第15回全国高等学校情報教育研究会全国大会

情報Ⅰ、情報Ⅱ、そして情報入試 ~全高情研とともに

電気通信大学 中山泰一先生

ご本人提供
ご本人提供

私は、これまで全高情研の皆様とはいろいろ一緒に勉強させていただいてきましたので、今回このような場をいただいたことを大変光栄に思っております。本日は、『情報Ⅰ、これまで情報入試の普及について私たちがどのようなことをしてきたかについてお話ししたいと思います。

 

最初に簡単に自己紹介いたします。電気通信大学では、情報・ネットワーク工学専攻ということで、専門は計算機科学ですが、最近は情報教育に関することも研究テーマとしています。

 

 

並列処理の研究では、1993年に東京大学から電気通信大学に着任して最初に行った研究が、64台のUNIXワークステーションをつないで仮想的な分散メモリ型の並列計算機を作って、ゲーム木を効率的に並列探索するためのシステムを構成することでした。ゲーム木を効率的に並列探索するためのシステムを構築して、19~25手程度の詰め将棋問題を解くということをやりました。

 

この研究成果は、『ICCA journal』というコンピュータチェスの雑誌に掲載されましたが、詰め将棋に関する成果ではこれが最初でした。

 

 

こちらが、当時私が計算実験に用いた25手詰めの問題です。私は高校時代から囲碁を嗜んでいましたが、将棋は電気通信大学の上司の野下浩平教授が将棋の専門家で、一緒に研究しました。

 

当時の技術では、25手の詰将棋の問題は1台のワークステーションでは2週間かけても解けませんでしたが、64台をつなぐことで、並列計算機として処理することで解くことができたというわけです。

 

 

私は電気通信大学で情報科の教職課程も担当しています。

 

これは私の生い立ちにも関わっています。
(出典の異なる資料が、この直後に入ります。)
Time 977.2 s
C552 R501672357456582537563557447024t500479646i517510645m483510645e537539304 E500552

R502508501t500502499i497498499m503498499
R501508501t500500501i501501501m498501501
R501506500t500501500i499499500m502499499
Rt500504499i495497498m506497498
私は神戸大学教育学部の附属小学校を卒業していますが、附属小学校では入れ替わり立ち替わり教育実習の先生方が来られるので、「大学に行くと教育実習に行くものだ」と刷り込まれていました。そして東京大学の大学院修士課程のときに教育実習に行き、修士課程を修了するとともに、中学校と高等学校の数学の専修免許を取りました。

 

電気通信大学では、もっぱらコンピュータの専門教育を行っていましたが、大学で教職課程を維持していく上で情報科教育法の講義を担当できる教職担当の教員が必要ということで、教職課程を担当することになりました。今、私がメディアに出るのは、情報教育に関わることのほうが多くなったのはこのような経緯です。8月8日の東京大学新聞で「『情報』共通テスト 導入経緯と課題」という記事が出ておりますので、ご覧いただければと思います。

 

https://www.todaishimbun.org/johokyote_20200808/

 

 

情報入試のあゆみと情報処理学会

 

高等学校情報科と情報入試の経緯についてまとめました。

 

情報入試は、1997年に大学入試センターの「情報関係基礎」から始まりました。ご存じのように、高等学校の教科として情報科が設置されたのは2003年で、「情報A」「情報B」「情報C」からの選択必履修でした。

 

2013年から今年の3月まで実施されていた学習指導要領では、情報科は「情報の科学」と「社会と情報」の選択必履修でした。同じ2013年に、「世界最先端IT国家創造宣言」が閣議決定され、小学校でのプログラミング教育の必要性が示されました。

 

 

2013年12月の毎日新聞の記事によると、この「世界最先端IT国家創造宣言」の閣議決定を受けて、文部科学省がIT人材の育成や情報機器の充実を掲げるなど、情報教育が政策としても重要視されていましたが、当時町田高校の小原先生が、「情報が重要という割には、教員採用が少なく、政策とのギャップを感じる」ということをおっしゃっていました。

 

つまり、閣議決定されても、そこからいきなり私たちが目指すような情報教育が充実したところになったかというと、必ずしもそうではなかったというわけです。

 

 

当時、私たち情報処理学会では、「情報入試の普及」に取り組んでいました。

 

情報処理学会では、2005年から毎年10月に「高校教科情報シンポジウム」(通称:ジョーシン)を開催しており、「ジョーシン2011秋」では「学会は情報教育にどう貢献できるか」、その翌年には「情報の新しいカリキュラムと入試」というテーマで議論を重ねてきました。

 

 

「ジョーシン2011秋」のパネル討論には、当時の慶應義塾大学環境情報学部(SFC)の学部長だった村井純先生をはじめとする方々が、「学会は情報教育にどう貢献できるか」という話をすることになっていたのですが、そこで村井先生が「自分たちは、2016年にSFCで情報の入試を始めることを目指すから、皆さんも頑張っていきましょう」ということを言われました。そのために有志で2013、2014、2015年と3回模擬試験を実施して、2016年2月から「情報」の一般入試を始める、と。

 

 

そうなったら私たちも頑張りましょうということで、筧先生、村井先生、植原先生、角田先生、久野先生、辰己先生、中野先生と私とで「情報入試研究会」を立ち上げました。

 

この研究会の目的は、

・情報の入試問題として適切な内容、水準の共通認識を示す標準問題を作成・公表する。

・良質で多様な標準問題の公表を通して、情報の教育内容や到達水準についての社会の共通認識を確立し、それに向けた情報教育を促す。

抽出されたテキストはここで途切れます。